The Clario Candidates node is used to build a series of regression models in order to determine the ‘best’ predictive model. You can direct the node to control the number of predictor attributes and the number of models generated. The node connector can be connected to a variety of nodes, (e.g. Read File, Aggregate, Append, etc.), but requires a valid stream of data.


The Candidates node has two configuration tabs: Dependent Attribute and Candidate Attributes.

Dependent Attribute


Dependent Attribute Tab

The Dependent Attribute tab contains an Available Attributes list box along with a Dependent Attribute field. Drag and drop one attribute (required) into the Dependent Attribute field. Note that this attribute must be numeric for the Candidates node to run, so only numeric attributes will be listed in the Available Attributes list box. Even if you build a logistic model using a string dependent attribute, the Candidates node requires a numeric representation of the string dependent attribute. This is because Candidates builds Ordinary Least Squares (OLS) regression models.

Candidate Attributes Tab


Candidate Attributes Tab

The Candidate Attributes tab contains an Available Attributes list box, a Candidate Attributes list box, as well as a Settings area containing several model settings. First, drag and drop the attributes you want to use in constructing models from the Available Attributes box to the Candidate Attributes box. You must drag and drop at least one attribute into the Candidate Attributes list box.

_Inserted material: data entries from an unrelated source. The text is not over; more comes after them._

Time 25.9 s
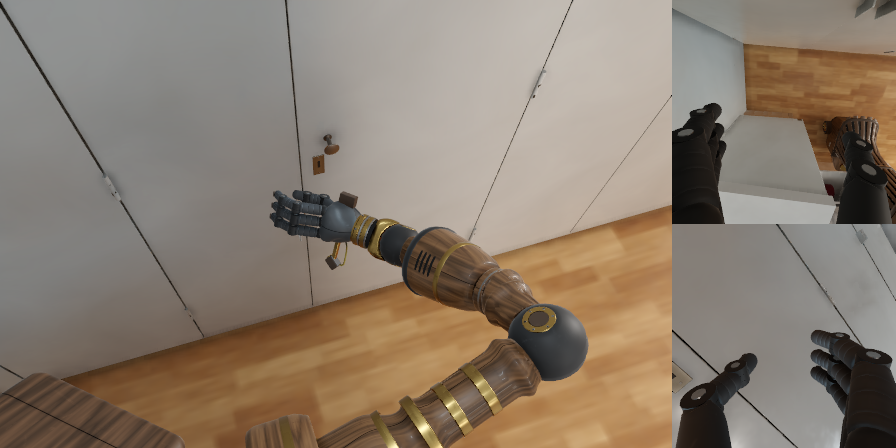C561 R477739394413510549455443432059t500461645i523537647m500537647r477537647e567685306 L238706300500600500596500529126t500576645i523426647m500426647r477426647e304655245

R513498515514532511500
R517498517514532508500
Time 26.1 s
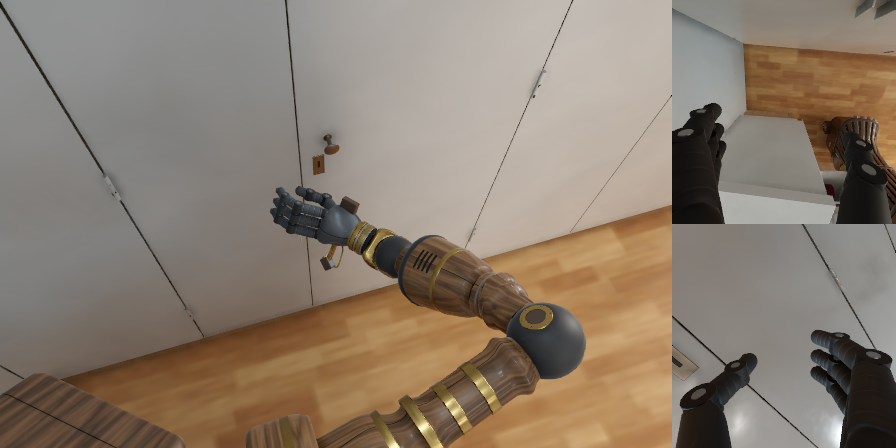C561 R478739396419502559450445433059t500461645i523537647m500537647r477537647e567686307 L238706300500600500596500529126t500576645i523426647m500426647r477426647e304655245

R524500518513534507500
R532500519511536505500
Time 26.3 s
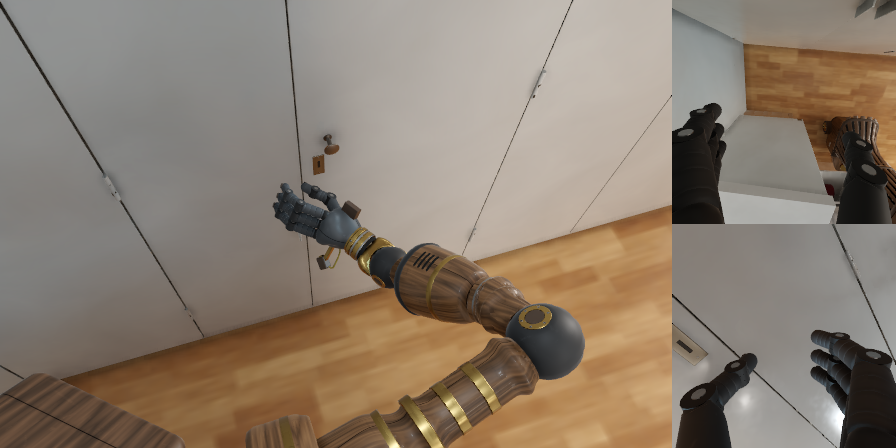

Below the Candidate Attributes box, in the Settings area, a Minimum and Maximum number of model attributes can be selected. For example, you can restrict the creation of models to those with at least four attributes and at most six attributes. Also, the number of models to produce for each number of attributes can be specified by selecting the number of models per size (valid range is 1 to 5). The minimum number of attributes must be LESS THAN or equal to the number of Candidate Attributes; the maximum number of attributes also must be LESS THAN or equal to the number of Candidate Attributes, but greater than the minimum number of attributes. The number of models per size must be less than the number of Candidate Attributes.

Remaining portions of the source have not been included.